The clock on the nightstand glowed red in the darkness: 12:02. Her throat suddenly felt dry; she needed some water. Careful not to disturb her husband, Melinda swung her legs over the side of the bed and softly slipped out of the room.
Downstairs, she flipped on the kitchen light. She took a bottle of drinking water from the refrigerator, unscrewed the cap, and drank deeply. Her throat was parched and she felt as if she had been running a marathon.
Four weeks.
Closing the fridge, she located a folded newspaper article taped to the doors. She had clipped it from the paper and saved it, though she wasn't quite sure why. It had appeared in the paper the morning following the wreck, below the fold but on the front page. The headline solemnly announced:
HOLLYWOOD COMPOSER KILLED IN EVENING CRASH
Jacob Sloan was the man's name and he was apparently a popular composer of music for blockbuster films. The name rang no bells in Melinda's mind. However, Andrea was familiar with his music. A music buff to begin with, she was the kind of person who read all of the opening credits at the movies.
The article briefly mentioned how Sloan had been in Grandview visiting an old friend, an independent film director who had shot his movie in town. That, Melinda remembered because traffic had been snarled for two days in front of her store. The director, Michael Dorsey, had been the passenger in the BMW. The article listed him in 'serious but stable condition.' The Suburban driver, a local man named Padgett, was treated and released.
The article listed Sloan's filmography and talked of his current project with Dorsey, but there were few personal details mentioned, save that he had a wife and son, and that his California funeral would be closed to the public.
There were only few paragraphs in the paper a week later, when Dorsey was released from the hospital.

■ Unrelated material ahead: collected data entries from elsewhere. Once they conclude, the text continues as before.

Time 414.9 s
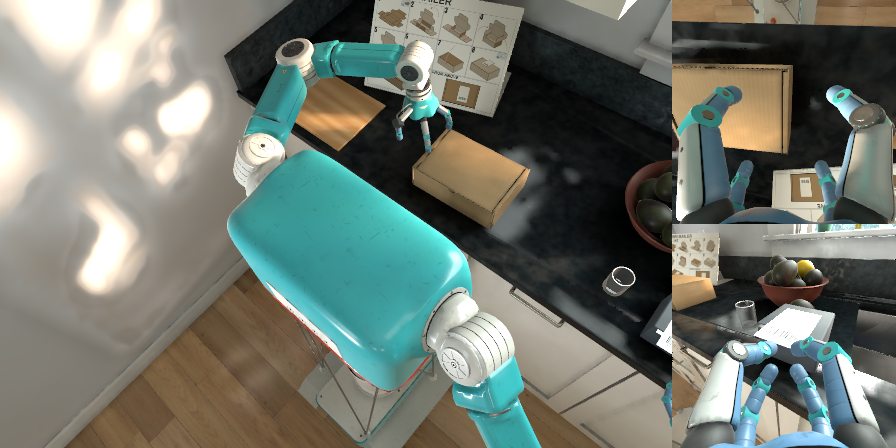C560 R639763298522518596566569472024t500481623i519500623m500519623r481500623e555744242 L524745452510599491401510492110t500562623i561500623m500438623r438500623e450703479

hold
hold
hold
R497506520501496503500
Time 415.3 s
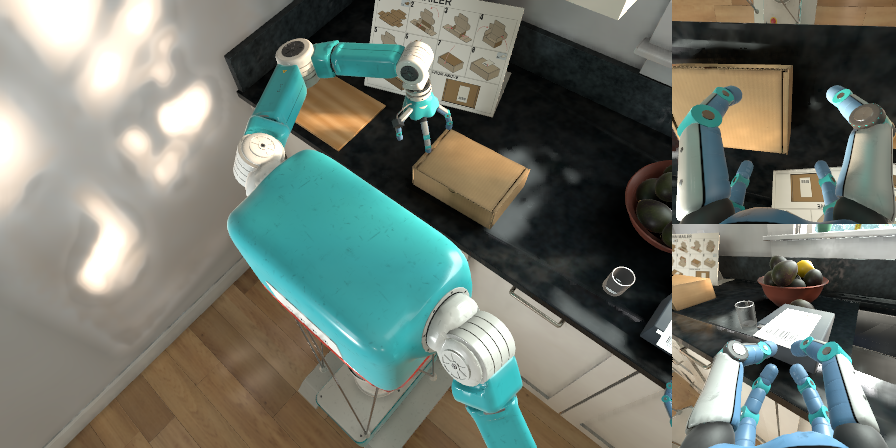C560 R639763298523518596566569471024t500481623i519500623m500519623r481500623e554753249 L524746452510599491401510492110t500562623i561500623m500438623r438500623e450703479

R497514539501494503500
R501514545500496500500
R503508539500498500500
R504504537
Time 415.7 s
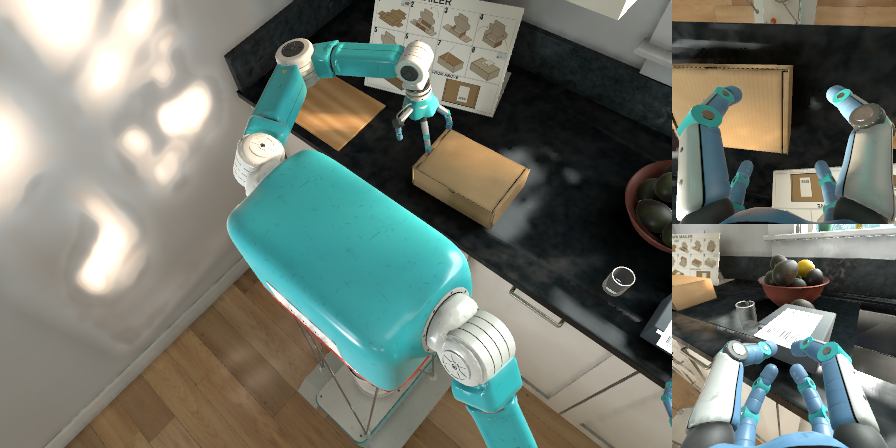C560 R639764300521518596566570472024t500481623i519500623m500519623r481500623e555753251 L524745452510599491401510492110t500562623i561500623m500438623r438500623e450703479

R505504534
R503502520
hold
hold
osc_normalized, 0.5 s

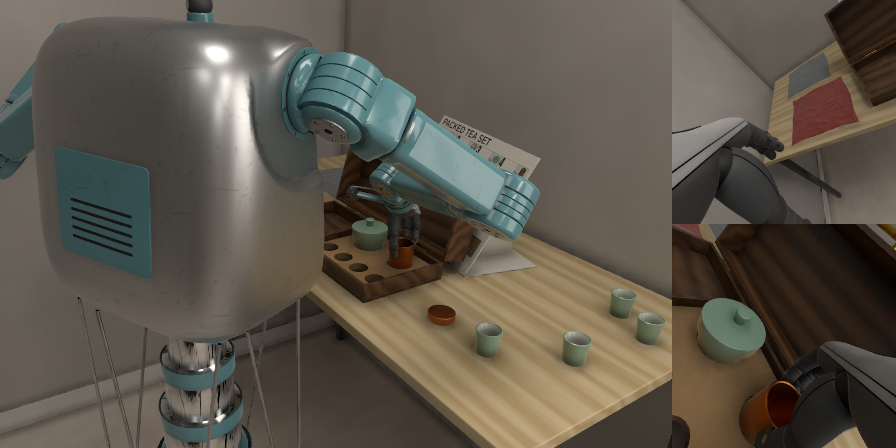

They rehashed the same material, nothing new, and nothing about the dead man's life. The accident put Grandview on the national map for a day or two at most, and then the world went on.
But Melinda could not forget.
She could still see the man's eyes, blue-gray, pained. They were not the eyes of a spirit at peace, her experience told her that. She expected to see him in the days following the accident, but he didn't show up, didn't come to her for help. Deep down, she hoped that he had been able to cross over.